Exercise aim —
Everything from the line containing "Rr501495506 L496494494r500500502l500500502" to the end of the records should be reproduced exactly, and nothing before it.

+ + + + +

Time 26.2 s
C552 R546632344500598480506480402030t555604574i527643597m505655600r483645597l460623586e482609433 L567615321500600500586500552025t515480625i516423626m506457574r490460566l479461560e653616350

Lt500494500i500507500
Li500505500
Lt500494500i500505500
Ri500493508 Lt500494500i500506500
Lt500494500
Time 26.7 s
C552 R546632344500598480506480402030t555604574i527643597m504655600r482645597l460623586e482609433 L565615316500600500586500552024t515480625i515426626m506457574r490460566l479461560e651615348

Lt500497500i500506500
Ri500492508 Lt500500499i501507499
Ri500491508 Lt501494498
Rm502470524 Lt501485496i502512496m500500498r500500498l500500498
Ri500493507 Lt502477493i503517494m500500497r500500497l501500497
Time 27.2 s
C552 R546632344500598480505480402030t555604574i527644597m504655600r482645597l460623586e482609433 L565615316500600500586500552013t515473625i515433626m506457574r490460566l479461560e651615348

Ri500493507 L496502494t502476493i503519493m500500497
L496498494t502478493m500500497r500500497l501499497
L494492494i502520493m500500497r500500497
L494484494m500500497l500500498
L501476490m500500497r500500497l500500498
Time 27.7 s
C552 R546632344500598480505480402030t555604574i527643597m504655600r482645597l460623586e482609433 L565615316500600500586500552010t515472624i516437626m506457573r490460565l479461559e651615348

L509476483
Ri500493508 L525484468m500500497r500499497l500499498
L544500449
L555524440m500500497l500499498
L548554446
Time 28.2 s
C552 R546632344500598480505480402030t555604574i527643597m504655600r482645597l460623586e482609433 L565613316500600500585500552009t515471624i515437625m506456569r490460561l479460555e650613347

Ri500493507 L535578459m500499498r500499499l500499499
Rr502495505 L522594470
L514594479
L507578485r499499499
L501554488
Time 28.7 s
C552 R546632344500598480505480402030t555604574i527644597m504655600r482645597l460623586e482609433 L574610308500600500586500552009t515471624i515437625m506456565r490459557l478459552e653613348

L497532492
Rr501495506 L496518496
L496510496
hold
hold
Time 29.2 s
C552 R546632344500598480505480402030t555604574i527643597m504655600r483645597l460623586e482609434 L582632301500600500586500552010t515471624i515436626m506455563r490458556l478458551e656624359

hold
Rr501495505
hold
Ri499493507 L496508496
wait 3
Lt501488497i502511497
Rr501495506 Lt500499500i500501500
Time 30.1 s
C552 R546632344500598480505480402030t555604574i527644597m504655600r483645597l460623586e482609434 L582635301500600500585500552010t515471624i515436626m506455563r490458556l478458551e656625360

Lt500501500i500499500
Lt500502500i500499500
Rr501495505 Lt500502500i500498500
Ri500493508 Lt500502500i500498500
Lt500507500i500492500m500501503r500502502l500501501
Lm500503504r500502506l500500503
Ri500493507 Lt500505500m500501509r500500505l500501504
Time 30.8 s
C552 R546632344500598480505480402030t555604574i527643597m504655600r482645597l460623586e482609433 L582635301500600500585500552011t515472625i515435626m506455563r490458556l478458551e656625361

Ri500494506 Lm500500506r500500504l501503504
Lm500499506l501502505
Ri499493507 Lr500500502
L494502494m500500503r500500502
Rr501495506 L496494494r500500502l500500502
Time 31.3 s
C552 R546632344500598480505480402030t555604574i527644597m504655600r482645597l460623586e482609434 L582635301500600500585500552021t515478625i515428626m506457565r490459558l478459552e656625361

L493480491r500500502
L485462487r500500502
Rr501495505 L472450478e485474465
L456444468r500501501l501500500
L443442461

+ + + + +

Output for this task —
Rr501495506 L496494494r500500502l500500502
Time 31.3 s
C552 R546632344500598480505480402030t555604574i527644597m504655600r482645597l460623586e482609434 L582635301500600500585500552021t515478625i515428626m506457565r490459558l478459552e656625361

L493480491r500500502
L485462487r500500502
Rr501495505 L472450478e485474465
L456444468r500501501l501500500
L443442461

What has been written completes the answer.